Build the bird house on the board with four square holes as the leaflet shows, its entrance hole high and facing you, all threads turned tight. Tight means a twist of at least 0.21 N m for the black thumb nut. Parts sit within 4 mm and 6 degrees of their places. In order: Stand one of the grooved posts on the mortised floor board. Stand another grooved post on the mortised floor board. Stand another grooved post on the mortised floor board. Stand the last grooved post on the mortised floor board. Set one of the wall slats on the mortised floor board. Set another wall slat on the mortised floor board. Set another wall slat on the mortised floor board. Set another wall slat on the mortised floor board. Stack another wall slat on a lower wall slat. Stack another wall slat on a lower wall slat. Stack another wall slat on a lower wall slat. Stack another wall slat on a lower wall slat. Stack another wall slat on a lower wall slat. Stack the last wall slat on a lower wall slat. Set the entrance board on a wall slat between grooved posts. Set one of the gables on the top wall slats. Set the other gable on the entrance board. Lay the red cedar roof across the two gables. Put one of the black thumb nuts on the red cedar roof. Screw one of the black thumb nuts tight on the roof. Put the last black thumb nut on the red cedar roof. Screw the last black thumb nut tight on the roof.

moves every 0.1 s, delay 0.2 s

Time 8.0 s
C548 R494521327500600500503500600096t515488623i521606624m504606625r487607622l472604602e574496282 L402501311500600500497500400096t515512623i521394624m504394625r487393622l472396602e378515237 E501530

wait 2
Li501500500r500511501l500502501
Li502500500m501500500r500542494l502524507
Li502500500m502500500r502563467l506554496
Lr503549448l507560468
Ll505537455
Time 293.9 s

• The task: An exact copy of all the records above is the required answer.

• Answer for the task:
Build the bird house on the board with four square holes as the leaflet shows, its entrance hole high and facing you, all threads turned tight. Tight means a twist of at least 0.21 N m for the black thumb nut. Parts sit within 4 mm and 6 degrees of their places. In order: Stand one of the grooved posts on the mortised floor board. Stand another grooved post on the mortised floor board. Stand another grooved post on the mortised floor board. Stand the last grooved post on the mortised floor board. Set one of the wall slats on the mortised floor board. Set another wall slat on the mortised floor board. Set another wall slat on the mortised floor board. Set another wall slat on the mortised floor board. Stack another wall slat on a lower wall slat. Stack another wall slat on a lower wall slat. Stack another wall slat on a lower wall slat. Stack another wall slat on a lower wall slat. Stack another wall slat on a lower wall slat. Stack the last wall slat on a lower wall slat. Set the entrance board on a wall slat between grooved posts. Set one of the gables on the top wall slats. Set the other gable on the entrance board. Lay the red cedar roof across the two gables. Put one of the black thumb nuts on the red cedar roof. Screw one of the black thumb nuts tight on the roof. Put the last black thumb nut on the red cedar roof. Screw the last black thumb nut tight on the roof.

moves every 0.1 s, delay 0.2 s

Time 8.0 s
C548 R494521327500600500503500600096t515488623i521606624m504606625r487607622l472604602e574496282 L402501311500600500497500400096t515512623i521394624m504394625r487393622l472396602e378515237 E501530

wait 2
Li501500500r500511501l500502501
Li502500500m501500500r500542494l502524507
Li502500500m502500500r502563467l506554496
Lr503549448l507560468
Ll505537455
Time 293.9 s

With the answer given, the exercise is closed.